1855Herald of Freedom (Lawrence, Kansas) 29 Sept. 2/5 Both parties are badly cut, and we are happy to state that the free-soiler is in a fair way to ‘peg out’, while the pro⁓slavery man is out and ready for another ‘tilt’.1870Echo 10 Mar. (Farmer), Then..the heart-broken man exclaimed, ‘Oh, George, George, why did you peg out?’1882J. Hawthorne Fort. Fool i. xxii, When old Tabanaka pegs out, you'll be chief for certain.1899M. Kingsley W. African Stud. i. 7 Then follows full details of the pegging-out of J. and his funeral, &c.
g. trans. To hang (washing) with pegs from a clothes-line.
1922D. H. Lawrence England, my England 102 Helped his wife to peg out the washing on the clothes line in the meadow.1974Country Life 21 Mar. 633/1 The fore⁓ground girls selfconsciously pegging out the washing.1978J. Thomson Question of Identity xii. 115 Betty Lovell was pegging out sheets on a washing-line.

Add:[I.] [5.] b.
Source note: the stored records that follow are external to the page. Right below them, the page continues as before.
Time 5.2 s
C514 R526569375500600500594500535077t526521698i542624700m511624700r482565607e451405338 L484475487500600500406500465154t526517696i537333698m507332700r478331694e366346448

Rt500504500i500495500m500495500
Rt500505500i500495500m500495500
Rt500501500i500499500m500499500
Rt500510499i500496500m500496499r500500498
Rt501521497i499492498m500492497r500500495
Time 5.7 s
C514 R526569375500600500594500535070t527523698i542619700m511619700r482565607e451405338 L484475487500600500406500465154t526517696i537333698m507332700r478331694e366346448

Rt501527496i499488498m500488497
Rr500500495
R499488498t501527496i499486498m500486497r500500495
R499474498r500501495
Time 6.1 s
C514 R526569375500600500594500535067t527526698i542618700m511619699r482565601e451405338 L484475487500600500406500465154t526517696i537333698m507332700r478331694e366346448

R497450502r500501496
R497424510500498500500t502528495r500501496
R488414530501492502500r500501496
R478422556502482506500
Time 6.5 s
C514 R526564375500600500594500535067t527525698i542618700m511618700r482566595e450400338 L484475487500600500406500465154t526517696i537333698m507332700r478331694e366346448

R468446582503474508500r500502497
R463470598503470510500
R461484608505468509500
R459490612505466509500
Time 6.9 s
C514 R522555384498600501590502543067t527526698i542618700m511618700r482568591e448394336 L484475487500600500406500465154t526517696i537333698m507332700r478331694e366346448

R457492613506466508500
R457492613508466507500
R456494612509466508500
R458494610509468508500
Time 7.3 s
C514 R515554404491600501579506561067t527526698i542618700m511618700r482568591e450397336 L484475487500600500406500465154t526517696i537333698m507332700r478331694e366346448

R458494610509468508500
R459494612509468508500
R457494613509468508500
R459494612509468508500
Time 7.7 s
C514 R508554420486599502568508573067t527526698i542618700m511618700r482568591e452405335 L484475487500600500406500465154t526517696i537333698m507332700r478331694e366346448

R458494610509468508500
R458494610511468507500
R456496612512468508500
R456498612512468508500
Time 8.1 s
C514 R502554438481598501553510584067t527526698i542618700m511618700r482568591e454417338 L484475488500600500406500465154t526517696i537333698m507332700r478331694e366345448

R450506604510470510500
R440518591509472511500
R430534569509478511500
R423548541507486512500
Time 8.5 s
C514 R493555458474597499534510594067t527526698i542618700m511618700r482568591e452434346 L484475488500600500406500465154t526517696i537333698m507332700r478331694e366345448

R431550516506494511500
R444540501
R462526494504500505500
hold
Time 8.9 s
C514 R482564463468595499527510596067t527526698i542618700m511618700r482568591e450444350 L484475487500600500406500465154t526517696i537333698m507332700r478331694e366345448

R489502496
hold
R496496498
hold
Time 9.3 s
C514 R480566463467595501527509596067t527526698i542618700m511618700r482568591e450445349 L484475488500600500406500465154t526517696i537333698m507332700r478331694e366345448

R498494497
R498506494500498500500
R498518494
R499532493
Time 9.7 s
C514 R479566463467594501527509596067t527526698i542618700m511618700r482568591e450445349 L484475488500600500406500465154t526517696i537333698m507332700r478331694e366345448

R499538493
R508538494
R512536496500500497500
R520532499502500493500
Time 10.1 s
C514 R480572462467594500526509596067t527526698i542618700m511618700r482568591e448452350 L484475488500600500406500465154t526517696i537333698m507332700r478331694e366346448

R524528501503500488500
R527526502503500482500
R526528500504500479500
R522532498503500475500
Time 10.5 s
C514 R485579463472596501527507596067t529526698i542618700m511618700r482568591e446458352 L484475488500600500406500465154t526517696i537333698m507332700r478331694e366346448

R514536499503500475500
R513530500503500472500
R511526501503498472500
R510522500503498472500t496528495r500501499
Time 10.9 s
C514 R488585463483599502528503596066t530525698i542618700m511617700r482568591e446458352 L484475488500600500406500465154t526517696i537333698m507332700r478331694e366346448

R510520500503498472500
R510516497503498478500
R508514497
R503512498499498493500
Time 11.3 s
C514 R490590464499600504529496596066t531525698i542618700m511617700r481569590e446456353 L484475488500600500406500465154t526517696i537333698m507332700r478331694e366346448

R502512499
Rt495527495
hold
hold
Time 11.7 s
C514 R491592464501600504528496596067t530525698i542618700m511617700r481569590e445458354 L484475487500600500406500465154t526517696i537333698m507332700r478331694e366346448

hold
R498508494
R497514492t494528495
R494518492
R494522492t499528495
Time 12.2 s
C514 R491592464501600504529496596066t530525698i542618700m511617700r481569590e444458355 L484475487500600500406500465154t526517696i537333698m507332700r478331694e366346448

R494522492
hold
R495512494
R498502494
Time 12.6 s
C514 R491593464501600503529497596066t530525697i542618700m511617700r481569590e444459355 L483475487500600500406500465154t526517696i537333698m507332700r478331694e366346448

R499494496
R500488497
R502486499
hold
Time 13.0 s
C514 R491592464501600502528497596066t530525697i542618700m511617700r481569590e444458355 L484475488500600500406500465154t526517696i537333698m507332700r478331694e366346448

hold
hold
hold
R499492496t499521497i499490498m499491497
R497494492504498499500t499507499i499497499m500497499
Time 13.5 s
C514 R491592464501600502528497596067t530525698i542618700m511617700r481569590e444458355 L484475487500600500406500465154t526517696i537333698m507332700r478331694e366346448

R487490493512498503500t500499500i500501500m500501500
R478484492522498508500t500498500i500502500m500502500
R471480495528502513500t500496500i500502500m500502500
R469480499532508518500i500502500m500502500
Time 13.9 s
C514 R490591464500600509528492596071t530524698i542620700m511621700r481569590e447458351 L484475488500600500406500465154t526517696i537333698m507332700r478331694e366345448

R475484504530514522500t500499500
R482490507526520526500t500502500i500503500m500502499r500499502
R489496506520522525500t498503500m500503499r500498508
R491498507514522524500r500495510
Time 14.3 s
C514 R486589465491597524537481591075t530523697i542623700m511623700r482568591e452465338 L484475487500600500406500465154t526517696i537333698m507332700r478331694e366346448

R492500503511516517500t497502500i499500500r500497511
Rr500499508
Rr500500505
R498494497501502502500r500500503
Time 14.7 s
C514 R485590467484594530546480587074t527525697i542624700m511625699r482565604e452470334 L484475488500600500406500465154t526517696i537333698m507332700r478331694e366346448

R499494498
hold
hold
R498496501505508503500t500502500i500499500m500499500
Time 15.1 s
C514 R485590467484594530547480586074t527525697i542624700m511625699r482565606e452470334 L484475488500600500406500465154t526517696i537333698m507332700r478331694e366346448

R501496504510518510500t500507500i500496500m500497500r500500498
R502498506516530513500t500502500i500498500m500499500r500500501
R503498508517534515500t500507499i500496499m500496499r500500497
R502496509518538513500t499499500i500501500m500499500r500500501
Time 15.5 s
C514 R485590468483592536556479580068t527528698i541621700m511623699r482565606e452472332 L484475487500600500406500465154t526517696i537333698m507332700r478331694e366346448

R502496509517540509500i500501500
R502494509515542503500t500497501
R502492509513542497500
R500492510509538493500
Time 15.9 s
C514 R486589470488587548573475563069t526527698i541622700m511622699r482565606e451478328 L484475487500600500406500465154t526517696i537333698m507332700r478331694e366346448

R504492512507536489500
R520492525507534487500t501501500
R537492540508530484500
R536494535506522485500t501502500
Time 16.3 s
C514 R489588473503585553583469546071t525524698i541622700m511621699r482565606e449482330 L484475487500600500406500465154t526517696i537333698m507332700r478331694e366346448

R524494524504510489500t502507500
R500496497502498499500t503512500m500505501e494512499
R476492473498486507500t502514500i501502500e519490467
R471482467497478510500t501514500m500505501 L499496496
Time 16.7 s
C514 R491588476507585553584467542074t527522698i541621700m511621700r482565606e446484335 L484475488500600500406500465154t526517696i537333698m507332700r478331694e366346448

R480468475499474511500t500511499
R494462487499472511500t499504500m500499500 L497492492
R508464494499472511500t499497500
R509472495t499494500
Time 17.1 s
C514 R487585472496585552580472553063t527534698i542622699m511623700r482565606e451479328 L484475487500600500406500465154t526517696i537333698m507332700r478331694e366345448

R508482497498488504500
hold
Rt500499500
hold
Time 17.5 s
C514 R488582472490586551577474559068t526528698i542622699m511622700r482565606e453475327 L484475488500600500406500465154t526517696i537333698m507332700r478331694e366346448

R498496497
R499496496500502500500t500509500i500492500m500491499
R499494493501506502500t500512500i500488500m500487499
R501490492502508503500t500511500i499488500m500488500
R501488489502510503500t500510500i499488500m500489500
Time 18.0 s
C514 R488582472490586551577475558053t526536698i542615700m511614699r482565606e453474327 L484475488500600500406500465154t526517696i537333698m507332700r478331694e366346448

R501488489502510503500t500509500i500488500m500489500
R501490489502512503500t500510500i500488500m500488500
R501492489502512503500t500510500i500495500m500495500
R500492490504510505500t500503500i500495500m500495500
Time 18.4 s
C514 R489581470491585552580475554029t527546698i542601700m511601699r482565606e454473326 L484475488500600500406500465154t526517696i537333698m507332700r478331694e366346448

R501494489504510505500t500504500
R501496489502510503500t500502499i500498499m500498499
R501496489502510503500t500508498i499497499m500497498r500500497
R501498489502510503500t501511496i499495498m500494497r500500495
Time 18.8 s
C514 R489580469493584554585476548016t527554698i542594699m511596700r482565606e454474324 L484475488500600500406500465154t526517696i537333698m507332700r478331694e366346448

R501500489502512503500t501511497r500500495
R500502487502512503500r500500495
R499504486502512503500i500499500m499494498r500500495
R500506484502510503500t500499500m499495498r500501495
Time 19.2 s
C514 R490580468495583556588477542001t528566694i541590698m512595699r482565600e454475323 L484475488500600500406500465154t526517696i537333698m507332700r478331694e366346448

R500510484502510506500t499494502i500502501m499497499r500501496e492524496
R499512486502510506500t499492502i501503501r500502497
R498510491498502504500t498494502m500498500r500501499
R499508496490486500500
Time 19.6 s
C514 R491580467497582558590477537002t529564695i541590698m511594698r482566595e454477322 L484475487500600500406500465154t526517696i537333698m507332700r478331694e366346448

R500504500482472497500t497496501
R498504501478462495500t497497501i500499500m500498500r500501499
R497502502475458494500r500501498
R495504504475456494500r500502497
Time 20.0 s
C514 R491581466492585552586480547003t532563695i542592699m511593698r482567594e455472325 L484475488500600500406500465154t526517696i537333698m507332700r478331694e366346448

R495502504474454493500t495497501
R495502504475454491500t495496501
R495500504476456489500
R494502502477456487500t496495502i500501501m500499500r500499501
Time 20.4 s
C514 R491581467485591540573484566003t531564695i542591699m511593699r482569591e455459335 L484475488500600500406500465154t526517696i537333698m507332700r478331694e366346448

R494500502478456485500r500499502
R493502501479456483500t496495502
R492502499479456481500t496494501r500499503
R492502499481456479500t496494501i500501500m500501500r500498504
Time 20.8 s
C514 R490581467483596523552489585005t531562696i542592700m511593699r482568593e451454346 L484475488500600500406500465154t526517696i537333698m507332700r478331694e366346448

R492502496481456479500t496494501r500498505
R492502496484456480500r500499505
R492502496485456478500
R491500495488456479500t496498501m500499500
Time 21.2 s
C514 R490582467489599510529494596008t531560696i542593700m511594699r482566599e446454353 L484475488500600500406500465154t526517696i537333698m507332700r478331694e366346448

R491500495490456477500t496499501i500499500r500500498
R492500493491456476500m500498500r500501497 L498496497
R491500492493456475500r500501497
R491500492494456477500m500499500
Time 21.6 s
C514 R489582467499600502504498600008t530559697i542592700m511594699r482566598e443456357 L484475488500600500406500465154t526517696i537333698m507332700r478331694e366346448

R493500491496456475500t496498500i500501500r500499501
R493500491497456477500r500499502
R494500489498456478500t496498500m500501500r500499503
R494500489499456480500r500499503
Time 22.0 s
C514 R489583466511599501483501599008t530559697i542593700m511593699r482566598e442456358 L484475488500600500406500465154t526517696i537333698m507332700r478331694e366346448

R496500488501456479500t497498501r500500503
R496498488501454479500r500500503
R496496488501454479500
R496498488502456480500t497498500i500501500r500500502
Angling. To mark out (a stretch of river-bank) with pegs indicating positions from which competitors are to fish; to allot a position to (an angler) in this way. Cf. *peg n.1 2 g.
1902Fishing Gaz. 13 Sept. 191/1 The contestants were pegged out ten yards apart.1927‘Float & Fly’ Fishing Matches ii. 8 A good fisherman will usually overcome the drawback of a bad swim, always given that the water has been pegged out in a reasonable manner.1947‘Cheshire Roamer’ Beginner's Guide Match Fishing iv. 15 Before the match can take place the river bank has to be ‘pegged out’.Ibid., The man who pegs the bank should be an angler of some experience.1986Sea Angling Handbk. Summer 6/3 Dave was pegged at fancied Holland Road and dinked out small flounders and rockling.1987Match Fishing Feb./Mar. 34/3 In both matches we've been pegged next to the winning team.
[II.] [8.] c. spec. in Baseball (U.S. colloq.), to throw (the ball) hard and low; to stop or put out (a runner) with such a throw. Also absol.
1862N.Y. Sunday Mercury 13 July 6/1 Peter then pegged the ball in good old style, but this time raised it too high.1908Spalding's Official Base Ball Guide 87 The catcher could not peg the Chicago base-runners.1917C. Mathewson Second Base Sloan xi. 146 You peg the ball across like you were looking where you were sending it.1939Sat. Even. Post 7 Oct. 29/1 Many an enemy outfit with a fast and smart defense, will have you eating passes before quitting time if you can't do anything but peg to second base.1986L. B. Smedes Choices 57 If you take a third strike in baseball and the catcher drops the ball, you may make a run for first base. You will hardly ever get there before the catcher pegs the ball to the first baseman.